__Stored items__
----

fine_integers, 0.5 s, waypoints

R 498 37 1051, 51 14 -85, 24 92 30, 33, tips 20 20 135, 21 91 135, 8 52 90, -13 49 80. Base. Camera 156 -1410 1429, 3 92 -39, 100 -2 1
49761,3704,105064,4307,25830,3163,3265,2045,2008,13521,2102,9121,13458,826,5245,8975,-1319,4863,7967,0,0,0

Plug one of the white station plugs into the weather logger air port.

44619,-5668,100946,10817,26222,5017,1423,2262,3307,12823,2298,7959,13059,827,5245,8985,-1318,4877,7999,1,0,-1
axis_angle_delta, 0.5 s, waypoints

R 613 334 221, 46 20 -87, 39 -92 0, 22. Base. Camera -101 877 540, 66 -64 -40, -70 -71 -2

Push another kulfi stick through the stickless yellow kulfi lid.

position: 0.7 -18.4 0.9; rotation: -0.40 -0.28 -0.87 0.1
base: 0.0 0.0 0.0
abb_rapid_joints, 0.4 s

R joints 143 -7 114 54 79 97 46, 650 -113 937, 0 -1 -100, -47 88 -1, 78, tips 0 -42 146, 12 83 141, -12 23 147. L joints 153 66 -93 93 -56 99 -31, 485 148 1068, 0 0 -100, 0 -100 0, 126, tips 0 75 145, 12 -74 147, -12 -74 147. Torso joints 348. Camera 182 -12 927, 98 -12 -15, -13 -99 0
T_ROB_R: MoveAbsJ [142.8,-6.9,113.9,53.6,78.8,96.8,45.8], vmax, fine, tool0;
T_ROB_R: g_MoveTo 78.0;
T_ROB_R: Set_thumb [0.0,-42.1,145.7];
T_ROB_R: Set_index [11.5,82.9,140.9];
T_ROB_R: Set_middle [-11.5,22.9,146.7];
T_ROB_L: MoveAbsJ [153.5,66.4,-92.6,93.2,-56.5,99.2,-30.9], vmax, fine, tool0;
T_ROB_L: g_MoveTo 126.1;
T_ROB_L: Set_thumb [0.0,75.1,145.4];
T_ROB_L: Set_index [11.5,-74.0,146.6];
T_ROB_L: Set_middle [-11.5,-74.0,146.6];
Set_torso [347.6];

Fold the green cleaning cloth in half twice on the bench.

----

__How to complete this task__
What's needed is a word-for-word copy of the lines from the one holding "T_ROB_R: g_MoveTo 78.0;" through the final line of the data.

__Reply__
T_ROB_R: g_MoveTo 78.0;
T_ROB_R: Set_thumb [0.0,-42.1,145.7];
T_ROB_R: Set_index [11.5,82.9,140.9];
T_ROB_R: Set_middle [-11.5,22.9,146.7];
T_ROB_L: MoveAbsJ [153.5,66.4,-92.6,93.2,-56.5,99.2,-30.9], vmax, fine, tool0;
T_ROB_L: g_MoveTo 126.1;
T_ROB_L: Set_thumb [0.0,75.1,145.4];
T_ROB_L: Set_index [11.5,-74.0,146.6];
T_ROB_L: Set_middle [-11.5,-74.0,146.6];
Set_torso [347.6];

Fold the green cleaning cloth in half twice on the bench.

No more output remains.